Python：捕获对内存中文件的所有写入

Question

Is there some way to "capture" all attempted writes to a particular file /my/special/file , and instead write that to a BytesIO or StringIO object instead, or some other way to get that output without actually writing to disk? 有没有办法“捕获”所有尝试写入特定文件/my/special/file ，而是将其写入BytesIO或StringIO对象，或者以其他方式获取该输出而不实际写入磁盘？

The use case is: there's a 'handler' function, whose contract is that it should write its output to /my/special/file . 用例是：有一个'handler'函数，它的合同是它应该将它的输出写入/my/special/file 。 I don't have any control over this handler function -- I don't write it, I don't know its contents and I can't change its contents, and the contract cannot change. 我没有任何控制这个handler函数 - 我不写它，我不知道它的内容，我不能改变它的内容，合同不能改变。 I'd like to be able to do something like this: 我希望能够做到这样的事情：

# 'output' has whatever 'handler' has written to `/my/special/file`
output = handler.run(data)

Even if this is an odd request, I'd like to be able to do this even with a 'hackier' answer. 即使这是一个奇怪的请求，我也希望能够做到这一点，即使有一个“hackier”的答案。

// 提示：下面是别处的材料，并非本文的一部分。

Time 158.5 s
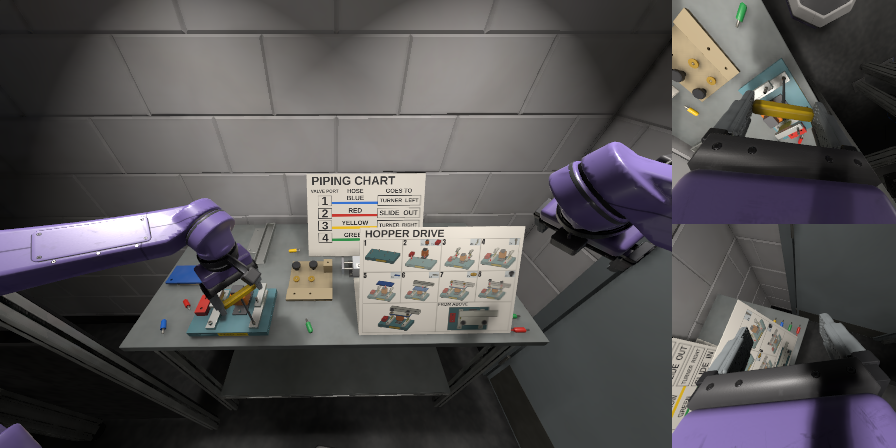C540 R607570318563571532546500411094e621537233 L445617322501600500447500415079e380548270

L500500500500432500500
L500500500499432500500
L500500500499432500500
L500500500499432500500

EDIT: my code (and handler ) will be invoked many times on a lot of chunks of data, so performance (both latency and throughput) are important. 编辑：我的代码（和handler ）将在很多数据块上多次调用，因此性能（延迟和吞吐量）都很重要。

Thanks. 谢谢。

Answer 1

If you're talking about code in your own Python program, you could monkey-patch the built in open function before that code gets called. 如果你在自己的Python程序中讨论代码，你可以在调用代码之前修补内置的open函数。 Here's a really stupid example, but it shows that you can do this. 这是一个非常愚蠢的例子，但它表明你可以做到这一点。 This causes code that thinks it's writing to a file to instead write into an in-memory buffer. 这会导致认为正在写入文件的代码写入内存缓冲区。 The calling code then prints what the foreign code wrote to the file: 然后调用代码打印外部代码写入文件的内容：

import io

# The function you don't have access to that writes to a file
def foo():
    f = open("/tmp/foo", "w")
    f.write("blahblahblah\n")
    f.close()

# The buffer to contain the captured text
capture_buffer = ""

# My silly file-like object that only handles write(str) and close()
class MyFileClass:
    def write(self, str):
        global capture_buffer
        capture_buffer += str
    def close(self):
        pass

# patch open to return a MyFileClass instance
def my_open2(*args, **kwargs):
    return MyFileClass()
open = my_open2


# Call the target function
foo()

# Print what the function wrote to "the file"
print(capture_buffer)

Result: 结果：

blahblahblah

Sorry for not spending more time with this. 很抱歉没有花更多的时间。 Just showing you it's possible. 只是向你展示它是可能的。 As others say, a mocking module might be the way to go to not have to grow your own thing here. 正如其他人所说，一个模拟模块可能是不必在这里发展自己的东西的方式。 I don't know if they allow access to what is written. 我不知道他们是否允许访问所写的内容。 I guess they must. 我想他们一定是。 Such a module is just going to do a better job of what I've shown here. 这样的模块只会更好地完成我在这里展示的内容。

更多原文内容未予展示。